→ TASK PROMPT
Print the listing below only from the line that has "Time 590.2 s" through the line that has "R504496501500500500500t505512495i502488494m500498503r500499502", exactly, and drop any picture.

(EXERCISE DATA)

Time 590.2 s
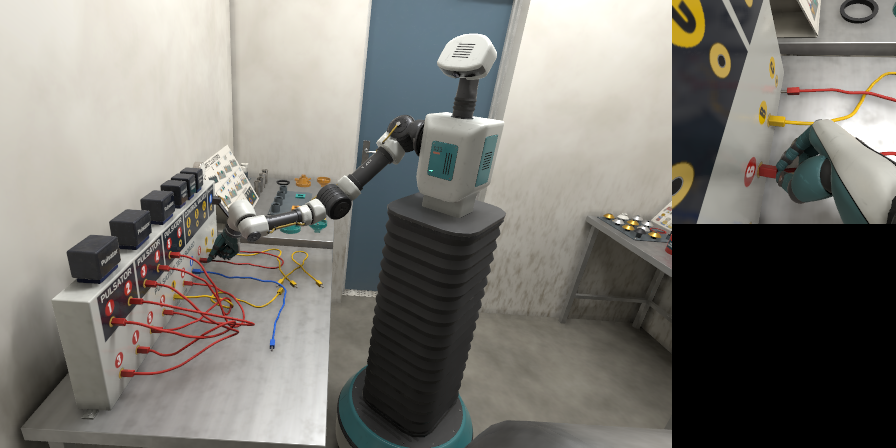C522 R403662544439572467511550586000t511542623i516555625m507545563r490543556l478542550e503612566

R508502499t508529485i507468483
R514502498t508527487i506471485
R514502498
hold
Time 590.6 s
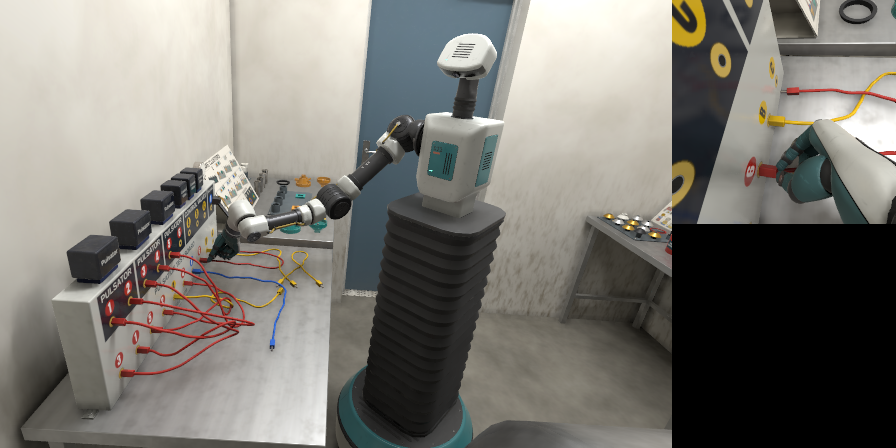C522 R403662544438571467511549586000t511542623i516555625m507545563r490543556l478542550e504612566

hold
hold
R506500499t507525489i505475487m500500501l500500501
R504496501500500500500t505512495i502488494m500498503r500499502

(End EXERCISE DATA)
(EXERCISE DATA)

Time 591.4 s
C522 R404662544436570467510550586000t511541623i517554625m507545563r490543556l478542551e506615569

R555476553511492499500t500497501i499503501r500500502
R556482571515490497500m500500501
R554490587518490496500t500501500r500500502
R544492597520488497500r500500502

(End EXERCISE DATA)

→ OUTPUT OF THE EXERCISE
Time 590.2 s
C522 R403662544439572467511550586000t511542623i516555625m507545563r490543556l478542550e503612566

R508502499t508529485i507468483
R514502498t508527487i506471485
R514502498
hold
Time 590.6 s
C522 R403662544438571467511549586000t511542623i516555625m507545563r490543556l478542550e504612566

hold
hold
R506500499t507525489i505475487m500500501l500500501
R504496501500500500500t505512495i502488494m500498503r500499502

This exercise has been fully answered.